Capito also praised the recent passage of the National Defense Authorization Act and the return of congressionally authorized spending, otherwise known as earmarks.
While Capito praised those successes, she was critical of Biden on a number of different issues, including the crisis at the U.S. and Mexican border; the way the U.S. withdrew from Afghanistan; and the COVID-19 vaccine mandates for businesses, healthcare workers, and federal contractors now on hold by the federal courts.
Capito was also critical of the time spent on Biden’s Build Back Better social spending bill, whose price tag could be anywhere between $1.75 trillion and $3 trillion over a 10-year period. While hopes were high from some Senate Democrats that the bill could pass by the end of the year, it looks like Senate leaders will punt the bill until after the new year.
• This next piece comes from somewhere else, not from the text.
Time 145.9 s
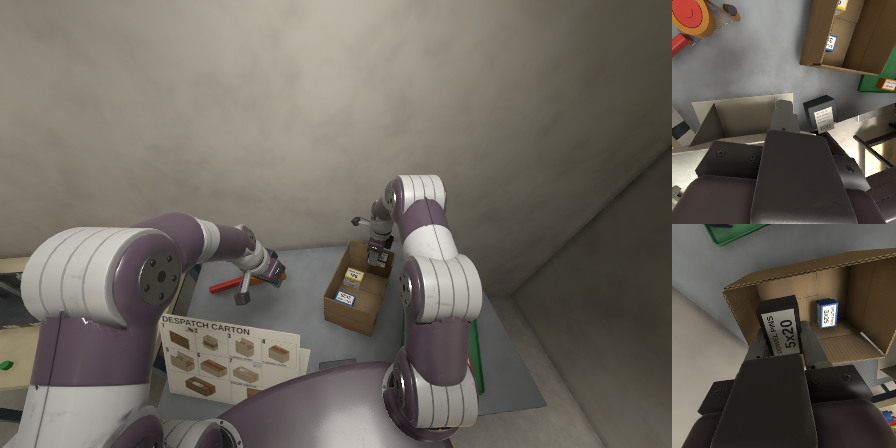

“It’s hit a huge brick wall and I think they are getting ready — if they haven’t already today – to pull the plug on it,” Capito said. “They’re selling it as totally paid for, and it won’t add to the deficit, and that’s absolutely found to be untrue by liberal and conservative groups who are economic groups that do the forecasting on this.”
The Build Back Better Act includes funding for multiple social spending programs, including universal pre-Kindergarten; paid family leave; subsidized elder care and child care; affordable housing; expanded healthcare; prescription drug price negotiating through Medicare; and clean energy and climate change mitigation, including incentives to move away from coal-fire electric power and fees for methane emissions.
According to the Associated Press, much of the hang-ups on the bill are coming from Manchin, who has issues with the way the child tax credit within the bill is structured. The bill only requires a simple 51-member majority, making Manchin’s support critical. In a statement, Manchin spokesperson Samantha Runyon said talks continue between Manchin and Biden.
“Senator Manchin and President Biden continue to have productive conversations on the Build Back Better Act and what is best for West Virginians and the American people,” Runyon said.
Talk also continues on the Freedom to Vote Act, a compromise bill developed in part by Manchin, which tries to standardize voting rules across all 50 states and fix campaign finance transparency issues.
Passage of the bill would require bipartisan support to reach 60 votes and overcome a filibuster. Manchin has been working on a rule change but only if Republicans come on board. According to media reports, U.S. Sen. Kyrsten Sinema, D-Ariz., also won’t support an end-run around the filibuster.
“Senator Manchin continues to work with his colleagues on both sides of the aisle to find a bipartisan compromise that will protect the voting rights of every American without infringing on states’ rights,” Runyon said.
Capito has been a vocal opponent of the Freedom to Vote Act and its earlier failed predecessor. Attempts to bring up the bills previously have failed.
“We’ve already defeated that twice,” Capito said. “We had the biggest voter turnout ever in 2020, and we expect that to grow in 2022. What they’re trying to do strategically is they’re trying to use the Voting Rights Act to break the filibuster and Senator Sinema said no. I can honestly tell you as a good friend of Senator Sinema: when she says, no, she means no.”